RefAM: Attention Magnets for Zero-Shot Referral Segmentation
This work addresses the need for efficient and training-free methods in vision-language grounding, offering a novel approach that is incremental but improves performance over prior methods.
The paper tackled the problem of referring segmentation without fine-tuning or architectural modifications by exploiting attention features from diffusion transformers, achieving state-of-the-art performance on zero-shot benchmarks for images and videos.

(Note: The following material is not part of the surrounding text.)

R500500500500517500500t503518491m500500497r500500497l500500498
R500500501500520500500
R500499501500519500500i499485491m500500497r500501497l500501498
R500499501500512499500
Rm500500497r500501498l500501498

Most existing approaches to referring segmentation achieve strong performance only through fine-tuning or by composing multiple pre-trained models, often at the cost of additional training and architectural modifications. Meanwhile, large-scale generative diffusion models encode rich semantic information, making them attractive as general-purpose feature extractors. In this work, we introduce a new method that directly exploits features, attention scores, from diffusion transformers for downstream tasks, requiring neither architectural modifications nor additional training. To systematically evaluate these features, we extend benchmarks with vision-language grounding tasks spanning both images and videos. Our key insight is that stop words act as attention magnets: they accumulate surplus attention and can be filtered to reduce noise. Moreover, we identify global attention sinks (GAS) emerging in deeper layers and show that they can be safely suppressed or redirected onto auxiliary tokens, leading to sharper and more accurate grounding maps. We further propose an attention redistribution strategy, where appended stop words partition background activations into smaller clusters, yielding sharper and more localized heatmaps. Building on these findings, we develop RefAM, a simple training-free grounding framework that combines cross-attention maps, GAS handling, and redistribution. Across zero-shot referring image and video segmentation benchmarks, our approach consistently outperforms prior methods, establishing a new state of the art without fine-tuning or additional components.